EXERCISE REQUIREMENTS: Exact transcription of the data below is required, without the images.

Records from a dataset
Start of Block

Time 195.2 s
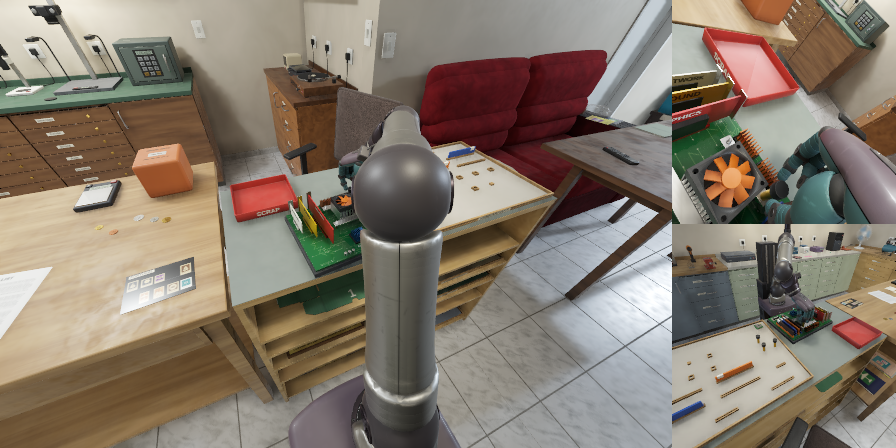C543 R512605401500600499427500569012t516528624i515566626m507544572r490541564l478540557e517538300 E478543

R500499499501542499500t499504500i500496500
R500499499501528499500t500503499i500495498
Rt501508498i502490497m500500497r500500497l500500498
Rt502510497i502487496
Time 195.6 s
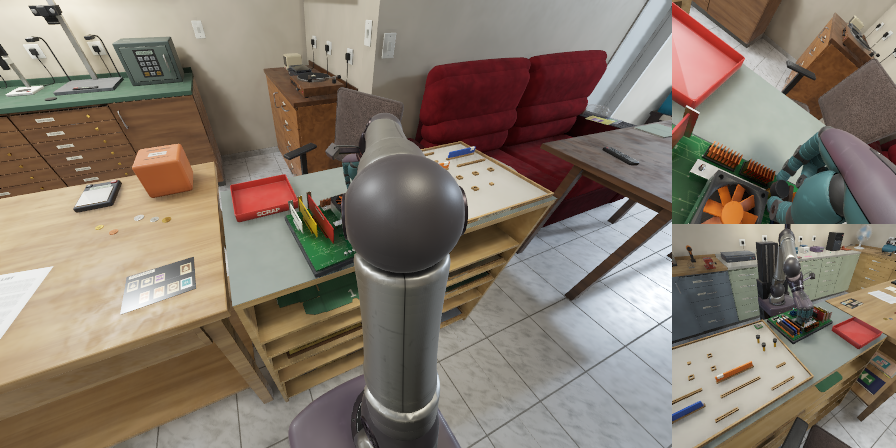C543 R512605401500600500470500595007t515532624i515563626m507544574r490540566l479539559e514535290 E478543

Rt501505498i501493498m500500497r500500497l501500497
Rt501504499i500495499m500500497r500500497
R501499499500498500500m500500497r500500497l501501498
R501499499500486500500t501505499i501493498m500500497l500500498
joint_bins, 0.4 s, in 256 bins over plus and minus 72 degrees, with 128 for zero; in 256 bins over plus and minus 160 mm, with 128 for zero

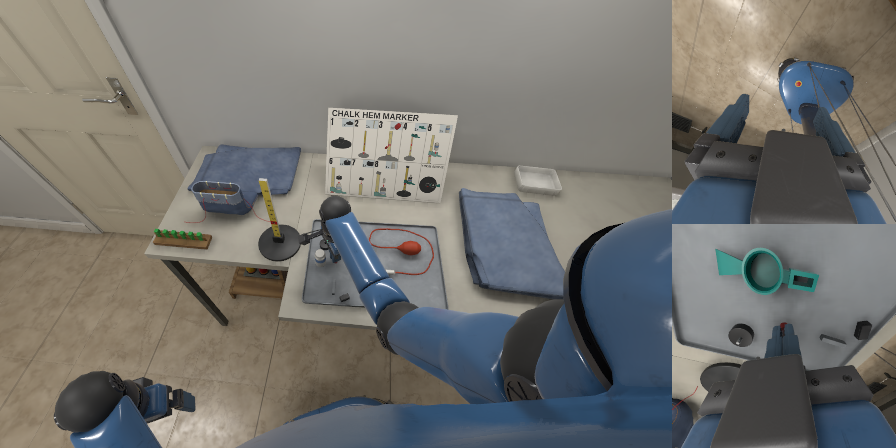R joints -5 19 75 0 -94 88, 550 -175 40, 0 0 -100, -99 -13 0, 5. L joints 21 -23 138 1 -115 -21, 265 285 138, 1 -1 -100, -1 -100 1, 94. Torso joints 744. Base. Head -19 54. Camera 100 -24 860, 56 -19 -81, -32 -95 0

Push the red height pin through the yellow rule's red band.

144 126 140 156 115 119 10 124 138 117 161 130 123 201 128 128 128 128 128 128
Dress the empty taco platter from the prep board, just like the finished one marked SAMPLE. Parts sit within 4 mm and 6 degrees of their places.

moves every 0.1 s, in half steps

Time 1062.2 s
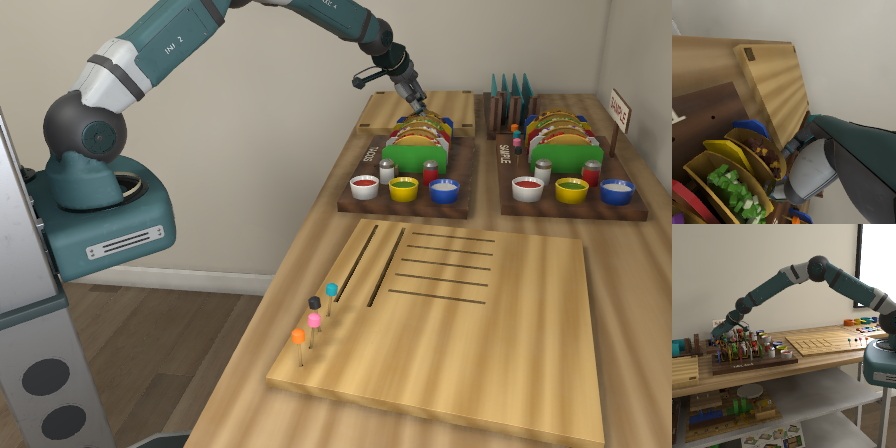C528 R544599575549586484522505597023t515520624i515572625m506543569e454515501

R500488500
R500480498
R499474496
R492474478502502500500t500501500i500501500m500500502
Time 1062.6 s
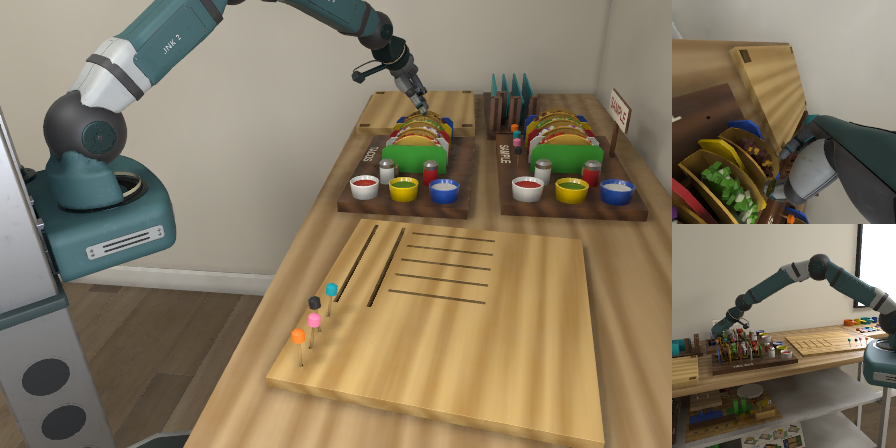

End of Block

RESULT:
Time 195.2 s
C543 R512605401500600499427500569012t516528624i515566626m507544572r490541564l478540557e517538300 E478543

R500499499501542499500t499504500i500496500
R500499499501528499500t500503499i500495498
Rt501508498i502490497m500500497r500500497l500500498
Rt502510497i502487496
Time 195.6 s
C543 R512605401500600500470500595007t515532624i515563626m507544574r490540566l479539559e514535290 E478543

Rt501505498i501493498m500500497r500500497l501500497
Rt501504499i500495499m500500497r500500497
R501499499500498500500m500500497r500500497l501501498
R501499499500486500500t501505499i501493498m500500497l500500498
joint_bins, 0.4 s, in 256 bins over plus and minus 72 degrees, with 128 for zero; in 256 bins over plus and minus 160 mm, with 128 for zero

R joints -5 19 75 0 -94 88, 550 -175 40, 0 0 -100, -99 -13 0, 5. L joints 21 -23 138 1 -115 -21, 265 285 138, 1 -1 -100, -1 -100 1, 94. Torso joints 744. Base. Head -19 54. Camera 100 -24 860, 56 -19 -81, -32 -95 0

Push the red height pin through the yellow rule's red band.

144 126 140 156 115 119 10 124 138 117 161 130 123 201 128 128 128 128 128 128
Dress the empty taco platter from the prep board, just like the finished one marked SAMPLE. Parts sit within 4 mm and 6 degrees of their places.

moves every 0.1 s, in half steps

Time 1062.2 s
C528 R544599575549586484522505597023t515520624i515572625m506543569e454515501

R500488500
R500480498
R499474496
R492474478502502500500t500501500i500501500m500500502
Time 1062.6 s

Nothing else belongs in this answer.